Overview, Objectives, and Key Terms

All the way back in Lecture 1, the simplest of variable types were presented (namely, int, float, and bool) along with the more complex but indespensable str type. In Lecture 3, NumPy was introduced, with its ndarray type serving as the workhorse for a variety of applications, particularly those with a numerical flavor. In this lecture, the built-in Python types list, tuple, and dict are presented, with motivating applications for each.

Objectives

By the end of this lesson, you should be able to

  • Define and use list and tuple variables.
  • Define and use dict variables.
  • Explain the difference between mutable and immutable types.

Key Terms

  • list
  • tuple
  • dict
  • mutable
  • immutable
  • container type
  • sequential type
  • associative type
  • list.append()
  • list.count()
  • list.copy()
In [1]:
from IPython.core.interactiveshell import InteractiveShell
InteractiveShell.ast_node_interactivity = "all"

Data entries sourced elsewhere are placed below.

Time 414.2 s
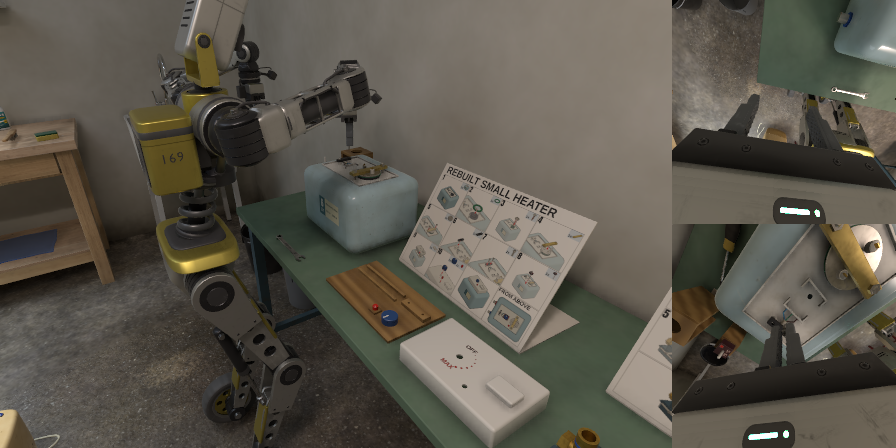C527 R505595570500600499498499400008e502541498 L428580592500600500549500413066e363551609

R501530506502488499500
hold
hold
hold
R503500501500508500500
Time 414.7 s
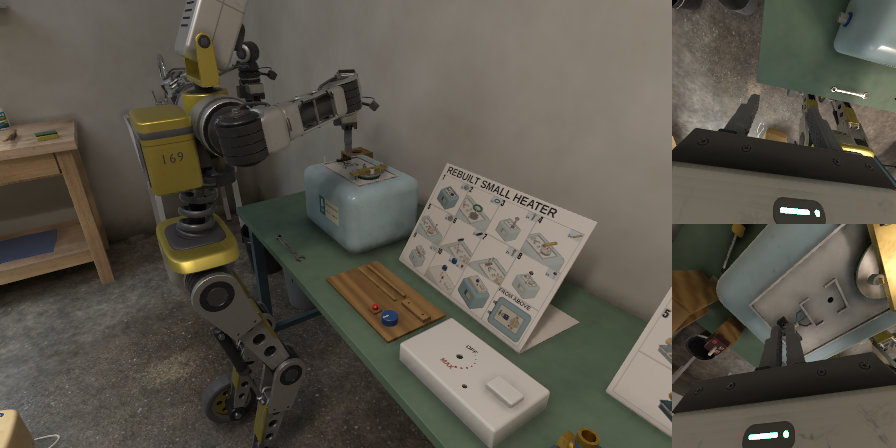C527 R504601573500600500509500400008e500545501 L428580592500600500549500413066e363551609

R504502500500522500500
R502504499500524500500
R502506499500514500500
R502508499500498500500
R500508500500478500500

What is a sequential type?

Beyond the simplest types, Python (and other languages) offers a number of built-in types that represent a collection of values. Generically, these are called [container types](https://en.wikipedia.org/wiki/Container_(abstract_data_type) because they are data structures that contain one or more values. Container types differ in the way by which their values are stored and accessed.

Probably the simple container type to understand is the sequential type, the elements of which are arranged one after another (i.e., a sequence) and can be accessed individually by knowing only their location within the sequence. Sound familiar? It should: NumPy’s ndarray is a sequential type. Remember, given an array (e.g., a = np.array([1, 2, 3]), we can access any element by its location with the [] operator (e.g., the first element a[0]). Similarly, the str type is a sequential type the elements of which are limited to individual characters.

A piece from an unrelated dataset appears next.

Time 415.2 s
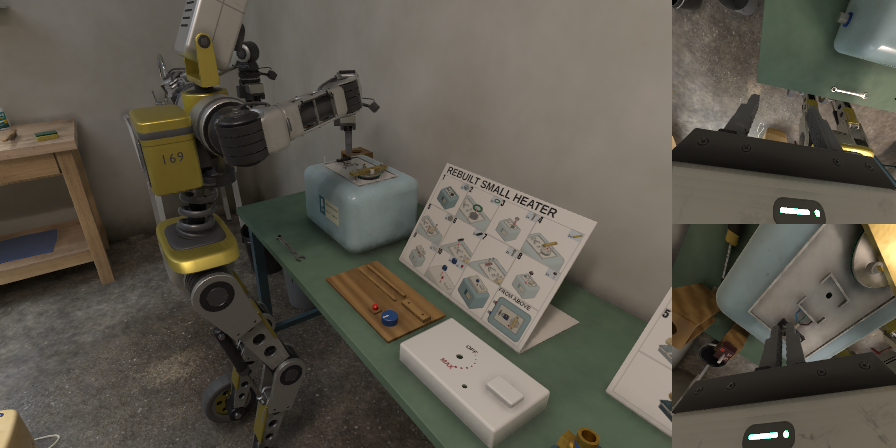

Making Connections: Python’s str and NumPy’s ndarray are sequential types.

Often, a sequential type is the right choice when the relationship between values to be stored is best represented by their position in the sequence. A word, like “pandemonium,” loses its meaning if the individual characters are not accessible in order, and an array like np.linspace(0, 10) is useless unless it can be used to represent values of \(x\) from 0 to 10 in order.

The list Type

Lots of computation, numerical or otherwise, needs sequential data, and Python has more answers. The most versatile of Python’s sequential types is list. A list variable can be defined using comma-separated values within square brackets []. For example, a list with the values 1, 2, and 3 is defined via

In [2]:
a = [1, 2, 3]
a
Out[2]:
[1, 2, 3]

That syntax may look familiar: we used it to help produce NumPy arrays like

In [3]:
import numpy as np
b = np.array([1, 2, 3])
b
Out[3]:
array([1, 2, 3])

With a defined, we could just as well do

In [4]:
c = np.array(a)
c
Out[4]:
array([1, 2, 3])

However, list is more versatile for general programming because its elements can be arbitrary. In other words, they are not limited to numerical values. For example, consider this list of very different values:

In [5]:
d = [1, 3.14, 'hello', np.array([1, 2, 3])]
d
Out[5]:
[1, 3.14, 'hello', array([1, 2, 3])]

Like all sequential types in Python, individual elements of a list are accessed using [], e.g.,

In [6]:
d[2]
Out[6]:
'hello'

Elements of list variables can also be extracted using the same slicing technique introduced in Lecture 4. Recall, slicing an array (or, now, any sequence) take the form a[start:stop:stride]. Thus, we can get elements 0 and 2 of d via

In [7]:
d[0:len(d):2]
Out[7]:
[1, 'hello']

In addition to indexing and slicing, the list type provides a number of useful functions that can be listed using dir.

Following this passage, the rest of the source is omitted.